Measuring levels of tiny plankton from the sky is something of a specialty for Dr. Craig in particular, whose algorithms to measure populations of the microscopic organisms based solely on ocean coloration garnered her international acclaim prior to her work with the NAAMES project. These aerial measurements are then verified using a series of more up-close measurements such as classic ecological sampling and a brand new holographic microscope designed by a Halifax based company called 4-Deep.
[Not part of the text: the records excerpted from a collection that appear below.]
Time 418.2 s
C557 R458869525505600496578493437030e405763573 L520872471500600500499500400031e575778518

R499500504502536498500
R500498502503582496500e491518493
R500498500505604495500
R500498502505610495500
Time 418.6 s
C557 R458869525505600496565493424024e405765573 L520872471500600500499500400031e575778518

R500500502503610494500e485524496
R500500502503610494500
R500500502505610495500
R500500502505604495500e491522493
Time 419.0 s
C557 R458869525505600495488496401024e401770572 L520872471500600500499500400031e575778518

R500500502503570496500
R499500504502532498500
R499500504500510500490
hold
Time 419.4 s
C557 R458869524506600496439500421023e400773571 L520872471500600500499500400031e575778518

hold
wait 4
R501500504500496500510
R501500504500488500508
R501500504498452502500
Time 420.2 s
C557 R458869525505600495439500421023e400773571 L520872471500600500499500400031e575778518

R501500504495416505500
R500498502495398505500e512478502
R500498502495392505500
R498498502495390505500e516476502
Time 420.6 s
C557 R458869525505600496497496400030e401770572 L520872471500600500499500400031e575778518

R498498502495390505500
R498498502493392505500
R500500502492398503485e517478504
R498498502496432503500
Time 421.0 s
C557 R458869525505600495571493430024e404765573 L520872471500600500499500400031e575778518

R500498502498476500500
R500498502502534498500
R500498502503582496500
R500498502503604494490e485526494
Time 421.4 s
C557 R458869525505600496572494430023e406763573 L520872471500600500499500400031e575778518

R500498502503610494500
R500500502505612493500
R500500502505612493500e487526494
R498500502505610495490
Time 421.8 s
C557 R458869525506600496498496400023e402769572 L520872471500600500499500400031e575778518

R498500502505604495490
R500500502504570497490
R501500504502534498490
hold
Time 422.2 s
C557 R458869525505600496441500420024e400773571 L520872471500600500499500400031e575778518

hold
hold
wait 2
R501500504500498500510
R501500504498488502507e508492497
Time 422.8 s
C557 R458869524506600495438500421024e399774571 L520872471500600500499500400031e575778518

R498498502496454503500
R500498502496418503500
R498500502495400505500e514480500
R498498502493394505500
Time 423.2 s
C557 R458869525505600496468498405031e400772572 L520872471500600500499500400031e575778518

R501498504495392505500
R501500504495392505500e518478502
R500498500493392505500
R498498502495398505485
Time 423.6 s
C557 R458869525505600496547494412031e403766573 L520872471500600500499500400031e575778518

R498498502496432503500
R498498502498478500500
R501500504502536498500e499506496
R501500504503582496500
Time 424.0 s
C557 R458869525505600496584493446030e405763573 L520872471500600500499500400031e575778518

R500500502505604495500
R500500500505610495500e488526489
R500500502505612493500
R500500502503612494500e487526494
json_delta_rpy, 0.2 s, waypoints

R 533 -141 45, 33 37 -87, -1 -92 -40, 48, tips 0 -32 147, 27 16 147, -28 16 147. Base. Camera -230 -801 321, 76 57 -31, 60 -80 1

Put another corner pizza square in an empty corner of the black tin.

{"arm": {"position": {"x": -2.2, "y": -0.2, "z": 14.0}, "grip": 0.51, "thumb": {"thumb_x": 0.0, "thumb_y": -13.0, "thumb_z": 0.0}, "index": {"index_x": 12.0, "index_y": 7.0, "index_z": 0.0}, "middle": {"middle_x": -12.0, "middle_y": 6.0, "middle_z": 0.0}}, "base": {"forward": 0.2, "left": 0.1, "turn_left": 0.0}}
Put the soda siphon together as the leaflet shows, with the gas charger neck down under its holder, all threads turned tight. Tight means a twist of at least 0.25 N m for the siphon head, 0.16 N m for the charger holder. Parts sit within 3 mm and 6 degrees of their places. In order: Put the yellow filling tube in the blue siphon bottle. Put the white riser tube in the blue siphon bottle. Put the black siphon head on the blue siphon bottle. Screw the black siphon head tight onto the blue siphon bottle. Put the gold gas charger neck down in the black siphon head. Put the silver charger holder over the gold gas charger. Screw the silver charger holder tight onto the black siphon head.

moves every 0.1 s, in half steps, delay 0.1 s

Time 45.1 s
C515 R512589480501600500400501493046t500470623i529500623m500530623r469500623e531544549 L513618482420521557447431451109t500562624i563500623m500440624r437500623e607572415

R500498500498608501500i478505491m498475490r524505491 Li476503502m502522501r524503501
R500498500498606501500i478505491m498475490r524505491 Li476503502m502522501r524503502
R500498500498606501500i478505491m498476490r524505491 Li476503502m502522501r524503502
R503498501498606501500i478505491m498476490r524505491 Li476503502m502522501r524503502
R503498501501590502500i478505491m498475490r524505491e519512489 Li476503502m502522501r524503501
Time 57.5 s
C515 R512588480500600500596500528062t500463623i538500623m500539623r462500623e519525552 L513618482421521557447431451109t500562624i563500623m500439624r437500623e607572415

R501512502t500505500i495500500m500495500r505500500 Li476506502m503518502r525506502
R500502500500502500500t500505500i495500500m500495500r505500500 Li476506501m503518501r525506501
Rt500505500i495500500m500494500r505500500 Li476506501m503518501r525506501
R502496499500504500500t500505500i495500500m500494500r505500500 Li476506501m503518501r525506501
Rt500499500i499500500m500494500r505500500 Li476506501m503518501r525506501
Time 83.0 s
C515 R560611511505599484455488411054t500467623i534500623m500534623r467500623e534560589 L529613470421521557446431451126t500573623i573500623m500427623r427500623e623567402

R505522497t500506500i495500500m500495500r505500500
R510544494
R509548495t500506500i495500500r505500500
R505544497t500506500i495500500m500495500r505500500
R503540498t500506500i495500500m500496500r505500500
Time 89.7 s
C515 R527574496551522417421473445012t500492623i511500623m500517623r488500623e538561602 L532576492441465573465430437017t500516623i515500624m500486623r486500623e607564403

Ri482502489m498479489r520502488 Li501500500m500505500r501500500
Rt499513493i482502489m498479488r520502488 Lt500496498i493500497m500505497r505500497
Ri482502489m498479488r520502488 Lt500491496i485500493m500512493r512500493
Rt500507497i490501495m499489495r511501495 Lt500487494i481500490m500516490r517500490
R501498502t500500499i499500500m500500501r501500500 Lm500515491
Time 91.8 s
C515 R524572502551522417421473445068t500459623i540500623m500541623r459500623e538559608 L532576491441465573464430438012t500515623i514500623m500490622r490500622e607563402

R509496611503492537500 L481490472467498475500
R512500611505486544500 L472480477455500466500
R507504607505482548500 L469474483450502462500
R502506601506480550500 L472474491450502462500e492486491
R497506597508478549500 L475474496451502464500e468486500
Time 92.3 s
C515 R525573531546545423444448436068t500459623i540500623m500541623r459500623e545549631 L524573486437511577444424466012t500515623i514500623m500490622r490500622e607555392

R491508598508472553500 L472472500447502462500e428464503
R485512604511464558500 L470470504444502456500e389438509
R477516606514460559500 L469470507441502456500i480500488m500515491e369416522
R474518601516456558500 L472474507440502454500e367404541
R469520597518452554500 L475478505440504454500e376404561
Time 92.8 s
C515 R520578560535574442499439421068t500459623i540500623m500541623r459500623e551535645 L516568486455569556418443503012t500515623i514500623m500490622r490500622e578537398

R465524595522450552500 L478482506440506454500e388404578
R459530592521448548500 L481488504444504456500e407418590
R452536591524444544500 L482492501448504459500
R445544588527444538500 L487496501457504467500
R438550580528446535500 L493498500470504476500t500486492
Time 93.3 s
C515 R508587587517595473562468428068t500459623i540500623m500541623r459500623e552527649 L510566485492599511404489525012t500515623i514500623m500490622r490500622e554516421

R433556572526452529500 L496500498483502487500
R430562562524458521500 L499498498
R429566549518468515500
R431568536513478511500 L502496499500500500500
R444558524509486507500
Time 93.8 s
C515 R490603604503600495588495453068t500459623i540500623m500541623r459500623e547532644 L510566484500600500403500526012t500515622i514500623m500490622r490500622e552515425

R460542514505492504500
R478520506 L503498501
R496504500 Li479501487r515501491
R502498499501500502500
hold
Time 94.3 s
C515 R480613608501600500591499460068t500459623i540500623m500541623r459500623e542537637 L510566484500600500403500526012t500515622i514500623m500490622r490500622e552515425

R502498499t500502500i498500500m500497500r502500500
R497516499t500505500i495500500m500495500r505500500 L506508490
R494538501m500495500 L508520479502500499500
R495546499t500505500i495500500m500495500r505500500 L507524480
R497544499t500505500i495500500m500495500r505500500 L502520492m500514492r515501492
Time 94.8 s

As Dr. Craig describes, the microscope allows the researchers to “take thousands and thousands of holographs of all the samples of water. Along with my colleague, Dr. Julie LaRoche (Dal, Biology), we are in the process of ‘training’ it right now. We tell it what each image is and it builds up a library with the ultimate goal being to have an instrument that can both count what’s there and also identify what exactly is there in the water.”

While the international climate research community awaits the results of the ongoing study, just having the research here has already been a draw for students and researchers alike — both Drs. Gibson and Craig have been working to incorporate their students, from undergrads to postdocs, into the project.